Copying this passage brings insights that I don't get while I read this, but I can't say I was there yet on the track this morning. I decided to do four 1600 meter repeats (with an option to do a fifth) and shoot for doing them in 5:20, a time I deliberately set below what I knew I could realistically sustain. First rep in 5:19 and I was sucking air in a major way, second rep I didn't know if I was going to make it (i.e., finish). Legs felt okay, its the sucking for oxygen combined with intense anxiety and a sudden overwhelming tiredness that I had to blow through to get a 5:20. I was as close to being totally blown out as I ever was, I looked down into the chasm and then retreated. Couldn't push it for the third rep, mentally I lapsed repeatedly and fell to 5:28. By the fourth rep the edge was no longer in sight and the urgency to keep my time down had faded. It was somewhat consoling to pull out a kick in the last 200 meters, but this only kept me at 5:40. Given that I exercised my option not to do the fifth rep and cooled down on the run home.
I think the mistake I make when I do these workouts is thinking that running "speed" on the track will somehow make me faster in a race. Tougher yes, faster maybe but that's not so important. The point is that the track is mostly mental conditioning. Zatopec running endless 400 meter reps is the prototype here. And maybe there are other types of workouts that can simulate this extreme mental exertion, but I haven't come up with one yet. Either way, I'd like to incorporate more of this into my workouts.
For as much as I hate doing the workouts, there is something alluring in the "drained elation"that I'm full of right now.
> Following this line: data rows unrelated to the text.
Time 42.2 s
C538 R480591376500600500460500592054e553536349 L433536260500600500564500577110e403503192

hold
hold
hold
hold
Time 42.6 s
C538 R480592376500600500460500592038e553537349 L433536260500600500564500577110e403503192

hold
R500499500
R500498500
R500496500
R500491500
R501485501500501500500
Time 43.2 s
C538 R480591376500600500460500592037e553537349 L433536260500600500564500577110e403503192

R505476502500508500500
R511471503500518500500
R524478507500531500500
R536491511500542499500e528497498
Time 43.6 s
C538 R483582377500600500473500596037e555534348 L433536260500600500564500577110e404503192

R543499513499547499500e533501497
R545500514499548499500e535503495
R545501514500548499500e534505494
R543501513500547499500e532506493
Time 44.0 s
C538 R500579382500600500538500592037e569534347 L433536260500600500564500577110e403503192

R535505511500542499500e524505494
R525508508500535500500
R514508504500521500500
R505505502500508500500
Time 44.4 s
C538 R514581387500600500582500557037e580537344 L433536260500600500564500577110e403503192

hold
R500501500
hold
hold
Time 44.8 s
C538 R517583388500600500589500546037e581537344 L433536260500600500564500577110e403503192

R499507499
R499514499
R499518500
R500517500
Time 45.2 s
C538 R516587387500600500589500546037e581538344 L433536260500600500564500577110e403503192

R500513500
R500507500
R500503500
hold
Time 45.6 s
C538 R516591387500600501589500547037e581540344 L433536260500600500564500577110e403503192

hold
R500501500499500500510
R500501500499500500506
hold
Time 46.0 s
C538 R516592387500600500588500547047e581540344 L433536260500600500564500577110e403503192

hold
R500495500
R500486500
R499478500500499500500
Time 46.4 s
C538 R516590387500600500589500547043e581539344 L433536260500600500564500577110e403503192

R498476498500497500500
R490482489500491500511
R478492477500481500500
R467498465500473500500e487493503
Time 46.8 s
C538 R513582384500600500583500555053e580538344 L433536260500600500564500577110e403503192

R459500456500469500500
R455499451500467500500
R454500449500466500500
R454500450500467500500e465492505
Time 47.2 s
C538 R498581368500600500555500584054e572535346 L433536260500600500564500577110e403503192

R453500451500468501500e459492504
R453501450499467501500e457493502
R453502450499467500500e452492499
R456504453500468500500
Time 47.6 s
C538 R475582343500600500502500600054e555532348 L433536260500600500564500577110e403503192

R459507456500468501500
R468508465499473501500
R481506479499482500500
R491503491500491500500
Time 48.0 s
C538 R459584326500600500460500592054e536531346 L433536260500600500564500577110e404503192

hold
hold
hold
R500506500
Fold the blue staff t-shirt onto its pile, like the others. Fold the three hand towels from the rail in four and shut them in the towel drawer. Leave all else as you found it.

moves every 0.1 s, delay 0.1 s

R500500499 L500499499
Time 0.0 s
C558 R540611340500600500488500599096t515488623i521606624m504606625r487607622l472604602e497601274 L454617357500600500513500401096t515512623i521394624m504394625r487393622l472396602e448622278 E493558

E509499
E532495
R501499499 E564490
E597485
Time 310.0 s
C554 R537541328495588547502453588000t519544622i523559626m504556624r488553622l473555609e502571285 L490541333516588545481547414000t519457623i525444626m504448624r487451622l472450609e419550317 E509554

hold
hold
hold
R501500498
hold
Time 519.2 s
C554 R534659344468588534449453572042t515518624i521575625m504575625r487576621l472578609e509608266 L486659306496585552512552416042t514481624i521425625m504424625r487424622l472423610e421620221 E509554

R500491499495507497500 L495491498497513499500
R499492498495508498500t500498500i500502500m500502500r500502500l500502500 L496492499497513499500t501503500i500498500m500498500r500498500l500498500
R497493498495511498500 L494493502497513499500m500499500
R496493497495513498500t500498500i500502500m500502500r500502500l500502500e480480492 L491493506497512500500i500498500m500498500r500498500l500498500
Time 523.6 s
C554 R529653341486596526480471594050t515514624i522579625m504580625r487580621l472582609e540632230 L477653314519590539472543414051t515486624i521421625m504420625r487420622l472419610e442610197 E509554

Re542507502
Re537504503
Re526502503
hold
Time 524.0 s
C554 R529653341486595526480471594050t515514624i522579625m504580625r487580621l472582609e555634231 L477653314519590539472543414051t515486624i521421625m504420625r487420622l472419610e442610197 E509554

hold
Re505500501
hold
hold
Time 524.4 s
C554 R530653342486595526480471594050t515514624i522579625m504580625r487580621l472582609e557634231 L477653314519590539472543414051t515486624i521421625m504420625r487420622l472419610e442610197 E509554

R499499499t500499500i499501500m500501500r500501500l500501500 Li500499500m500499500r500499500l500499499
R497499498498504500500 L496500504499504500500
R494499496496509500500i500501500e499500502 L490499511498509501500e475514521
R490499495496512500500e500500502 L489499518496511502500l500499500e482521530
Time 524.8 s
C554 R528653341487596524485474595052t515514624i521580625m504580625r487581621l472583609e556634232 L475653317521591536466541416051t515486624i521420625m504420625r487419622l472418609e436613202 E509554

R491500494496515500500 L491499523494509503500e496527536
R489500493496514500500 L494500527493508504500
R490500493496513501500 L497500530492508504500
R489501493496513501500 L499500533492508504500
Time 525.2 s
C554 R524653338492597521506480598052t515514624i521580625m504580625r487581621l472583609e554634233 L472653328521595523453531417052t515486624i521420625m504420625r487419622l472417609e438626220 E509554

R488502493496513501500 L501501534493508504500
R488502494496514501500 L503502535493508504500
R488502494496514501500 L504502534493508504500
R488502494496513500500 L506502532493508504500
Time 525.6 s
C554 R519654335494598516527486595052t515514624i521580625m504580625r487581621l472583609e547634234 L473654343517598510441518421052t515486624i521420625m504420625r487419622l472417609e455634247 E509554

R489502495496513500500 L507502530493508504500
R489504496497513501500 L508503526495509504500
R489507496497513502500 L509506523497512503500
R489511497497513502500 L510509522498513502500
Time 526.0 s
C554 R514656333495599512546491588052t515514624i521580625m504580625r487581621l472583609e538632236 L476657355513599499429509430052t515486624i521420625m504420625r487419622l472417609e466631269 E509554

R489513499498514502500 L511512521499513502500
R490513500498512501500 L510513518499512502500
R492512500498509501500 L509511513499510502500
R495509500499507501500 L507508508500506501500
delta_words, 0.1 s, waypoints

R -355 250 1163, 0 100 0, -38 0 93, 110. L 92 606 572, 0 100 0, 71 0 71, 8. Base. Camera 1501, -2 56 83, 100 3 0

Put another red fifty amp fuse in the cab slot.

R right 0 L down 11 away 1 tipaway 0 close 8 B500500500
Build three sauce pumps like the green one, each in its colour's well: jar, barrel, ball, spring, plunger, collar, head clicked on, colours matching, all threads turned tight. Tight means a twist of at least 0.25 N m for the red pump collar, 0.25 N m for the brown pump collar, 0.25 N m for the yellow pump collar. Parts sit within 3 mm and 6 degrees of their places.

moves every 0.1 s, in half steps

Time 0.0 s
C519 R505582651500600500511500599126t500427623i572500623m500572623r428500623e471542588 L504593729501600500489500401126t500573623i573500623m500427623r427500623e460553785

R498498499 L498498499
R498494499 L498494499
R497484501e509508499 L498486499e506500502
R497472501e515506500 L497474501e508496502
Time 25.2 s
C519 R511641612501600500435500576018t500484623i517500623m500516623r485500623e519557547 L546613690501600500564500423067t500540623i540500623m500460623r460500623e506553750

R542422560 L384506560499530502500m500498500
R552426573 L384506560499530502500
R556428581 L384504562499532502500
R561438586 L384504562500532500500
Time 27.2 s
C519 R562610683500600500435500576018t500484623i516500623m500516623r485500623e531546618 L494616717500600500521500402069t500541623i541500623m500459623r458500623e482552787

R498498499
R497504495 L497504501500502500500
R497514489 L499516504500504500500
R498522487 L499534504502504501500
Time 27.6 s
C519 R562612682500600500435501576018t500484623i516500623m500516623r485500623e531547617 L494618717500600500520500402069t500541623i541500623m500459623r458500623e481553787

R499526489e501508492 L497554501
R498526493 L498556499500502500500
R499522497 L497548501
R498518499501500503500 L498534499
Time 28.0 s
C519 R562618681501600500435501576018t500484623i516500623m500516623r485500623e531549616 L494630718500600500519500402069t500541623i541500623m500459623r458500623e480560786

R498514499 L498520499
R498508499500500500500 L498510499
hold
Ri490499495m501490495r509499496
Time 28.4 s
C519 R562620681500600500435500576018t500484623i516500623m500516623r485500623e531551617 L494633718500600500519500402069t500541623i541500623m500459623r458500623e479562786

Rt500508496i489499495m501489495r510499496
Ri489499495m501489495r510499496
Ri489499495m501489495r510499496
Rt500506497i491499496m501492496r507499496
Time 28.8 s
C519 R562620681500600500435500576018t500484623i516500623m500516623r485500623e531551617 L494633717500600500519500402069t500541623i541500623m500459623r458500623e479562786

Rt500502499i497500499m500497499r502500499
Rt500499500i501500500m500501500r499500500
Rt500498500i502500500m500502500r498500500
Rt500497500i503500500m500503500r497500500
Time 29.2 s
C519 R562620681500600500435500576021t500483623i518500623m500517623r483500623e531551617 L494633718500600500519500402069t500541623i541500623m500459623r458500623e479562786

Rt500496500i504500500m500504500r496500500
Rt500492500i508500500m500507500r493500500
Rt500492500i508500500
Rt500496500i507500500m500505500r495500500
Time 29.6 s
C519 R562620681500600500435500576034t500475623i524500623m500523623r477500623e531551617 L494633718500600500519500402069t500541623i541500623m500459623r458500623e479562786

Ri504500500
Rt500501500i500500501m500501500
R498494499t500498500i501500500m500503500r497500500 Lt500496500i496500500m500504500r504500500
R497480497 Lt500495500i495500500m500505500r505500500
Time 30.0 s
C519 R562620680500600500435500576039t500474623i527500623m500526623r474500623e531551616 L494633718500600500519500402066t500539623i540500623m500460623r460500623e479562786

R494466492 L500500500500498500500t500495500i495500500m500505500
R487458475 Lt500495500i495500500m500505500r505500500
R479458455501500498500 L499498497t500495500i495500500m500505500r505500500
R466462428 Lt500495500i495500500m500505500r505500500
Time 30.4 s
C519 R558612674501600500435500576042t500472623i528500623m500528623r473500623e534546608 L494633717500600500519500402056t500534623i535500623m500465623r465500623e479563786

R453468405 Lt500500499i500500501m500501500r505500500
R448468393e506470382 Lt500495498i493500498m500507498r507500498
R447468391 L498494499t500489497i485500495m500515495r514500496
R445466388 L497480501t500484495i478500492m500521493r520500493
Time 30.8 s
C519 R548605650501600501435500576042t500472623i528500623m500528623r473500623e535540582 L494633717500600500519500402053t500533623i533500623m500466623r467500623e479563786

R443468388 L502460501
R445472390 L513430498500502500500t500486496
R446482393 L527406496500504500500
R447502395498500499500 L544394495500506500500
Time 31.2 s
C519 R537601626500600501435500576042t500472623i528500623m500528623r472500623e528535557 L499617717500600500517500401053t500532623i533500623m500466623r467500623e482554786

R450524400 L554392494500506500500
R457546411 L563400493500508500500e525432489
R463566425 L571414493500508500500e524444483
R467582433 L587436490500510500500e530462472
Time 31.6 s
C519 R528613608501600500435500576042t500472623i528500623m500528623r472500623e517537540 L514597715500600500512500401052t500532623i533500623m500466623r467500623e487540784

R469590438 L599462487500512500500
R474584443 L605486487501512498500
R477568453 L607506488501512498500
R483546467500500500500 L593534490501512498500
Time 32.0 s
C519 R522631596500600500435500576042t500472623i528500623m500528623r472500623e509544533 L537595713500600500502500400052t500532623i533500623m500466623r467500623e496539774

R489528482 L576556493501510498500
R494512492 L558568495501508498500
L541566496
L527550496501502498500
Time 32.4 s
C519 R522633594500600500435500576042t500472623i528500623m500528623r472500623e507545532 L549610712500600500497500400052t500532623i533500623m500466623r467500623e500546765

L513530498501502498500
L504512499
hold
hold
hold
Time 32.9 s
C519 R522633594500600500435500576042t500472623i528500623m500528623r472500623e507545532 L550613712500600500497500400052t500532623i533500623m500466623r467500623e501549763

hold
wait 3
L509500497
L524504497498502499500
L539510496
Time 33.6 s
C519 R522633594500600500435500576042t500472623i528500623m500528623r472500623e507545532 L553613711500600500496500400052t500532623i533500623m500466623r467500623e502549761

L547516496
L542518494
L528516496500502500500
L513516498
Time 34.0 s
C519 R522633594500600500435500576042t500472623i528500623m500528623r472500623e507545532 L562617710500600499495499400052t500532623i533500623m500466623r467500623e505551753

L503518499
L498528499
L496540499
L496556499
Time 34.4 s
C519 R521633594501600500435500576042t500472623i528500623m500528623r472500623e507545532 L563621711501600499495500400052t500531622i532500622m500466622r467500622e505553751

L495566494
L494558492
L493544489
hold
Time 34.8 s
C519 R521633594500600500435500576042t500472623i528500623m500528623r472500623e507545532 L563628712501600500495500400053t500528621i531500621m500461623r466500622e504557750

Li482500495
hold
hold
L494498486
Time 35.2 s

Especially on a day like today.
2 Comments:
I think it's "Once a Runner," though "Once a Future Runner" is great. It's like the line that is Al Gore's standard introduction these days, "I'm Al Gore, the Former Next President of the United States." Sigh.
Anyway, great post. Why is it the hardest runs always make for the best writing?
thanks to you, ian, i made myself laugh. you are right on the title, but i'll leave it up as it is.